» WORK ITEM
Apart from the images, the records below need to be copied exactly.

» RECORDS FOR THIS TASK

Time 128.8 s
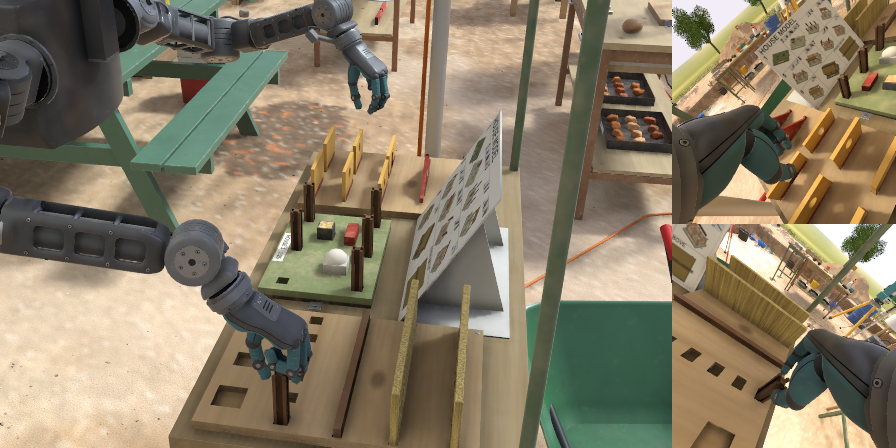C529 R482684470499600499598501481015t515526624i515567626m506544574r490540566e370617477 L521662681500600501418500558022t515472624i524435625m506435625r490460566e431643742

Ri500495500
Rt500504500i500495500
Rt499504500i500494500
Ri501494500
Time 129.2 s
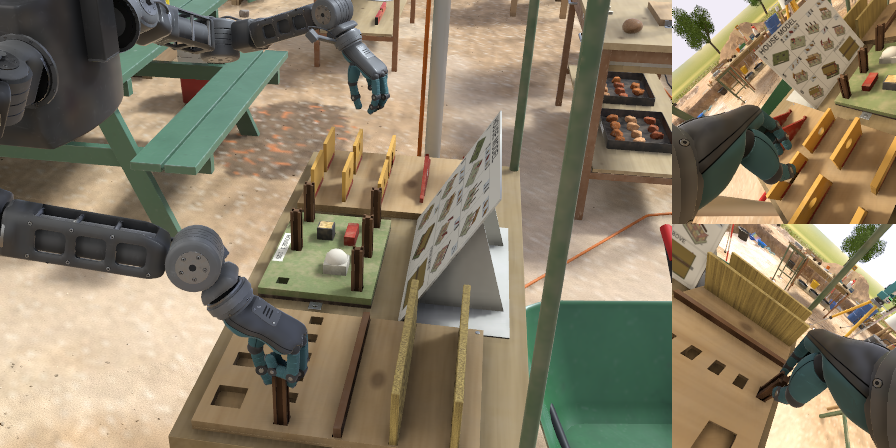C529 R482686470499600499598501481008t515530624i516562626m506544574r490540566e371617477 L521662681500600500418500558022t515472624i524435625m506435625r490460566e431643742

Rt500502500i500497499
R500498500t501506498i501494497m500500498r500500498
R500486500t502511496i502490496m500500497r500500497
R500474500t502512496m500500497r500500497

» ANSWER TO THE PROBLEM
Time 128.8 s
C529 R482684470499600499598501481015t515526624i515567626m506544574r490540566e370617477 L521662681500600501418500558022t515472624i524435625m506435625r490460566e431643742

Ri500495500
Rt500504500i500495500
Rt499504500i500494500
Ri501494500
Time 129.2 s
C529 R482686470499600499598501481008t515530624i516562626m506544574r490540566e371617477 L521662681500600500418500558022t515472624i524435625m506435625r490460566e431643742

Rt500502500i500497499
R500498500t501506498i501494497m500500498r500500498
R500486500t502511496i502490496m500500497r500500497
R500474500t502512496m500500497r500500497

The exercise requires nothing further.